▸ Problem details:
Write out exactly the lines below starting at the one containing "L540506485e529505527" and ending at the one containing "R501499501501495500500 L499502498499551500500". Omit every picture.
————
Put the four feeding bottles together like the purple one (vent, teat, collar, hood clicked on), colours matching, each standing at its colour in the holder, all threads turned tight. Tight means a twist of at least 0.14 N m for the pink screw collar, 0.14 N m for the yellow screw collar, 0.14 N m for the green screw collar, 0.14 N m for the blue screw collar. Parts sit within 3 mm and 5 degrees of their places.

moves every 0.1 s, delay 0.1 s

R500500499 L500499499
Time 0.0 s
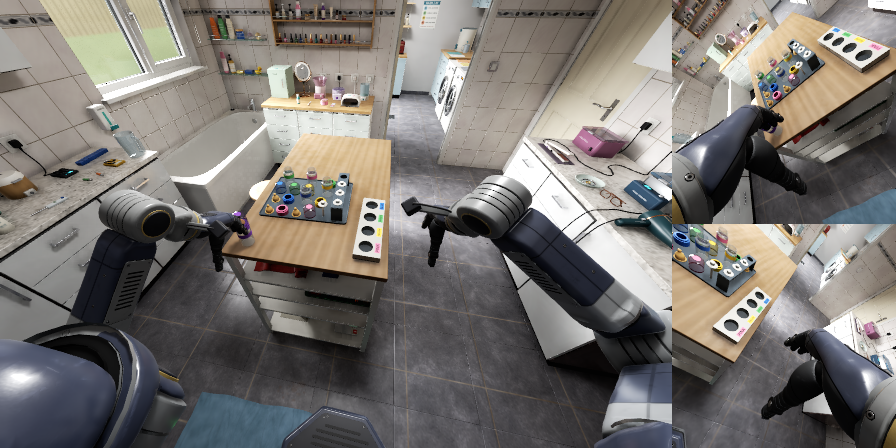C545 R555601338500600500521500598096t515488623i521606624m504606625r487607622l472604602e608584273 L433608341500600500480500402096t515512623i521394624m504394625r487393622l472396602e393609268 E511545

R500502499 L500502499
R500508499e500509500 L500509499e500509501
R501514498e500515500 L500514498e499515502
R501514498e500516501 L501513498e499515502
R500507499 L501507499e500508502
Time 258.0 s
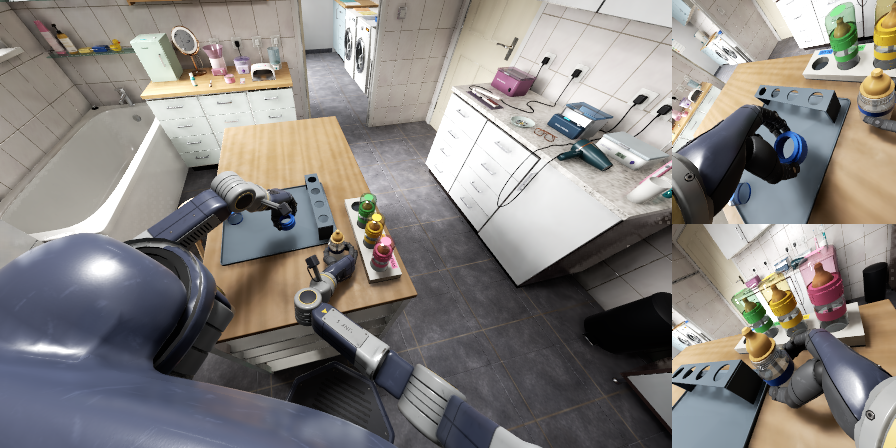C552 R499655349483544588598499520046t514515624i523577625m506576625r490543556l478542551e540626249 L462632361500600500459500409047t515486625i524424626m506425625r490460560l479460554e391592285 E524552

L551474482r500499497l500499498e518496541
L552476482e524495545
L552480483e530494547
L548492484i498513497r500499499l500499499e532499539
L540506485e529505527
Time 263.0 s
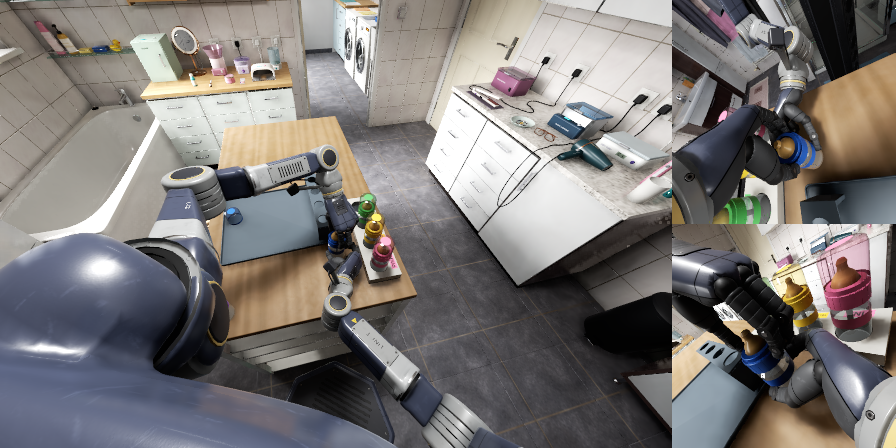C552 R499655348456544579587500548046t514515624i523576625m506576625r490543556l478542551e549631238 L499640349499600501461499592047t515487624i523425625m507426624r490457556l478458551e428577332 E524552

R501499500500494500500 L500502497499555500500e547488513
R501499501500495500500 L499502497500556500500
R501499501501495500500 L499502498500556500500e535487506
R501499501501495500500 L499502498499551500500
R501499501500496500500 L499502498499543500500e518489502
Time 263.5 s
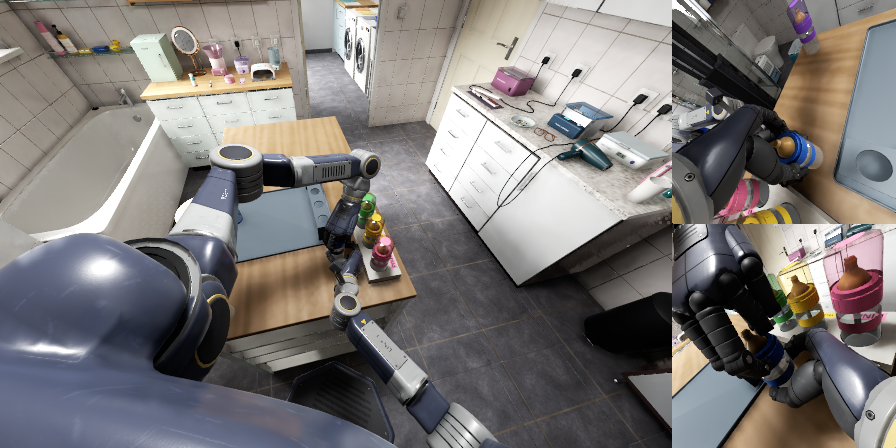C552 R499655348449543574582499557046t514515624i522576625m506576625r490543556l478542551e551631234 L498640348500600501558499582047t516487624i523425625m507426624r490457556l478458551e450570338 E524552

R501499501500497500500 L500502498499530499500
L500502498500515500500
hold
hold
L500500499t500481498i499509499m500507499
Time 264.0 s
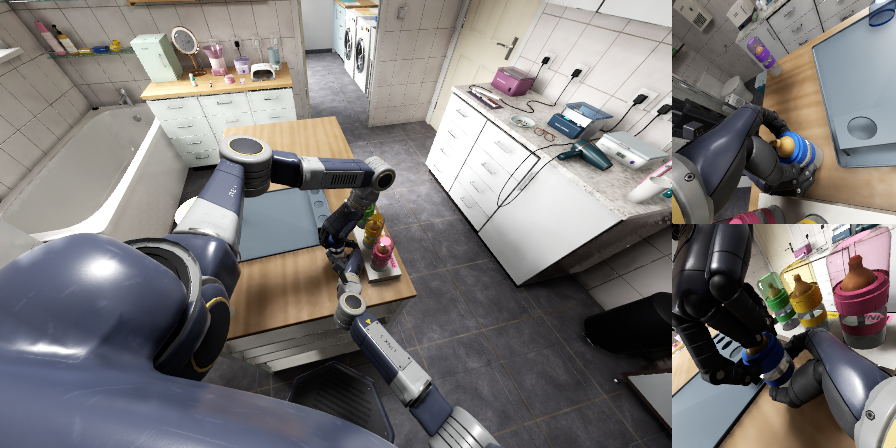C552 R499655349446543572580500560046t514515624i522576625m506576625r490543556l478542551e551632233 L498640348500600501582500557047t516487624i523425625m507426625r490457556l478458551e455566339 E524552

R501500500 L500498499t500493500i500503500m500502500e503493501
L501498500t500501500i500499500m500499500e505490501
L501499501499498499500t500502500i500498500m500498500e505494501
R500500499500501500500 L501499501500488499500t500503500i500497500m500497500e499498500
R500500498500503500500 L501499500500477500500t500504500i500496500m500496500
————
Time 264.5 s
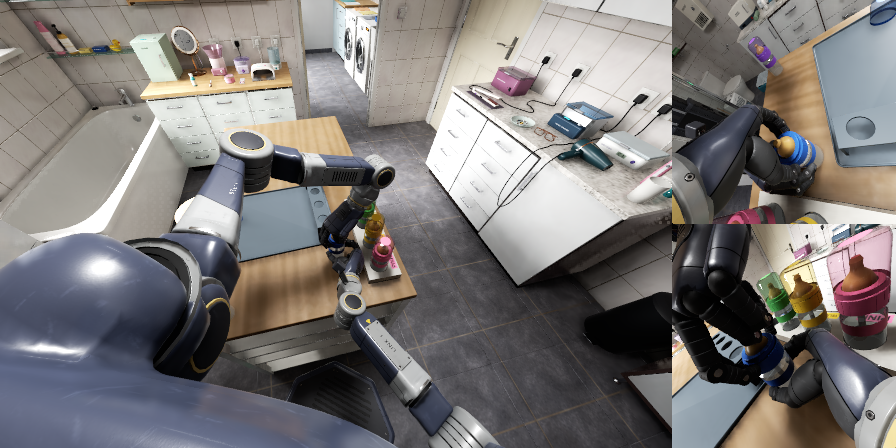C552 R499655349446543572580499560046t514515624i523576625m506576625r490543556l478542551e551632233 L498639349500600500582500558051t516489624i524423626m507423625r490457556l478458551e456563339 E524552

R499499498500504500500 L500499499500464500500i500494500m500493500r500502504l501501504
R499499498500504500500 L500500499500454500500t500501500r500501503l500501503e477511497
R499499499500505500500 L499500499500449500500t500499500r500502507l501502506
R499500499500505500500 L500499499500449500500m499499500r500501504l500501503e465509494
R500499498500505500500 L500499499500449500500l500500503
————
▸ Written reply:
L540506485e529505527
Time 263.0 s
C552 R499655348456544579587500548046t514515624i523576625m506576625r490543556l478542551e549631238 L499640349499600501461499592047t515487624i523425625m507426624r490457556l478458551e428577332 E524552

R501499500500494500500 L500502497499555500500e547488513
R501499501500495500500 L499502497500556500500
R501499501501495500500 L499502498500556500500e535487506
R501499501501495500500 L499502498499551500500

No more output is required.